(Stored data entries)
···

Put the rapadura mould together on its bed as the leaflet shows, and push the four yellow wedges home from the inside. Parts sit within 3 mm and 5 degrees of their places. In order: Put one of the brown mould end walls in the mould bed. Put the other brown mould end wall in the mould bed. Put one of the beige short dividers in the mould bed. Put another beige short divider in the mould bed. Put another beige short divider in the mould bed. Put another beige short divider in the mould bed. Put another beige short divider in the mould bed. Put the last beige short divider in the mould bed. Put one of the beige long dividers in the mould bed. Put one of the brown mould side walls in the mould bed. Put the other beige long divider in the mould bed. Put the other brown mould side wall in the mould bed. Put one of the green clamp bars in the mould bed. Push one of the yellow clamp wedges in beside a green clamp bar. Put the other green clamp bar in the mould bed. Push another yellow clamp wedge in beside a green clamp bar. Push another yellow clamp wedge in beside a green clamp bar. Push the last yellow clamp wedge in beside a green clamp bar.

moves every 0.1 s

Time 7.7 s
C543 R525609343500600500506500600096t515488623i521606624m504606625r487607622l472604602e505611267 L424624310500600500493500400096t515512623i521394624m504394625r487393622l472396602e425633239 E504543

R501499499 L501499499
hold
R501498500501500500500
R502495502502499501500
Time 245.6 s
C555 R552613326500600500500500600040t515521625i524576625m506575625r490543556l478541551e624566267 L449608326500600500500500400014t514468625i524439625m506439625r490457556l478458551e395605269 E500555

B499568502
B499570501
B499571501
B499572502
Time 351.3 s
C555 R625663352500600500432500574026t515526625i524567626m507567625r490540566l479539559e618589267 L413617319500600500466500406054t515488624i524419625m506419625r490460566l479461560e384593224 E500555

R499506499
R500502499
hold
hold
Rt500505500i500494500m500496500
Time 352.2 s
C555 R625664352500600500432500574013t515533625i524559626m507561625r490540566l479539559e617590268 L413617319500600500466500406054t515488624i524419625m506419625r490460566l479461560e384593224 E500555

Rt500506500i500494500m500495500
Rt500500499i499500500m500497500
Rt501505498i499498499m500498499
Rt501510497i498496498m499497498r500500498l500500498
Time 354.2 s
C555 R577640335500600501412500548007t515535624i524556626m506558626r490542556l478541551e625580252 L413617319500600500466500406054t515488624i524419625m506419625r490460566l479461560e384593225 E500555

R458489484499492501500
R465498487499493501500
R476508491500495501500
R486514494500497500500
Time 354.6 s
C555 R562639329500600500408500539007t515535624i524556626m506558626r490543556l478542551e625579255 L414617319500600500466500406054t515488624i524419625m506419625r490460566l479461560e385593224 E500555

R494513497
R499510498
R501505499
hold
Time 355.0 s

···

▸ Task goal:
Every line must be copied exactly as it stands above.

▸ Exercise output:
Put the rapadura mould together on its bed as the leaflet shows, and push the four yellow wedges home from the inside. Parts sit within 3 mm and 5 degrees of their places. In order: Put one of the brown mould end walls in the mould bed. Put the other brown mould end wall in the mould bed. Put one of the beige short dividers in the mould bed. Put another beige short divider in the mould bed. Put another beige short divider in the mould bed. Put another beige short divider in the mould bed. Put another beige short divider in the mould bed. Put the last beige short divider in the mould bed. Put one of the beige long dividers in the mould bed. Put one of the brown mould side walls in the mould bed. Put the other beige long divider in the mould bed. Put the other brown mould side wall in the mould bed. Put one of the green clamp bars in the mould bed. Push one of the yellow clamp wedges in beside a green clamp bar. Put the other green clamp bar in the mould bed. Push another yellow clamp wedge in beside a green clamp bar. Push another yellow clamp wedge in beside a green clamp bar. Push the last yellow clamp wedge in beside a green clamp bar.

moves every 0.1 s

Time 7.7 s
C543 R525609343500600500506500600096t515488623i521606624m504606625r487607622l472604602e505611267 L424624310500600500493500400096t515512623i521394624m504394625r487393622l472396602e425633239 E504543

R501499499 L501499499
hold
R501498500501500500500
R502495502502499501500
Time 245.6 s
C555 R552613326500600500500500600040t515521625i524576625m506575625r490543556l478541551e624566267 L449608326500600500500500400014t514468625i524439625m506439625r490457556l478458551e395605269 E500555

B499568502
B499570501
B499571501
B499572502
Time 351.3 s
C555 R625663352500600500432500574026t515526625i524567626m507567625r490540566l479539559e618589267 L413617319500600500466500406054t515488624i524419625m506419625r490460566l479461560e384593224 E500555

R499506499
R500502499
hold
hold
Rt500505500i500494500m500496500
Time 352.2 s
C555 R625664352500600500432500574013t515533625i524559626m507561625r490540566l479539559e617590268 L413617319500600500466500406054t515488624i524419625m506419625r490460566l479461560e384593224 E500555

Rt500506500i500494500m500495500
Rt500500499i499500500m500497500
Rt501505498i499498499m500498499
Rt501510497i498496498m499497498r500500498l500500498
Time 354.2 s
C555 R577640335500600501412500548007t515535624i524556626m506558626r490542556l478541551e625580252 L413617319500600500466500406054t515488624i524419625m506419625r490460566l479461560e384593225 E500555

R458489484499492501500
R465498487499493501500
R476508491500495501500
R486514494500497500500
Time 354.6 s
C555 R562639329500600500408500539007t515535624i524556626m506558626r490543556l478542551e625579255 L414617319500600500466500406054t515488624i524419625m506419625r490460566l479461560e385593224 E500555

R494513497
R499510498
R501505499
hold
Time 355.0 s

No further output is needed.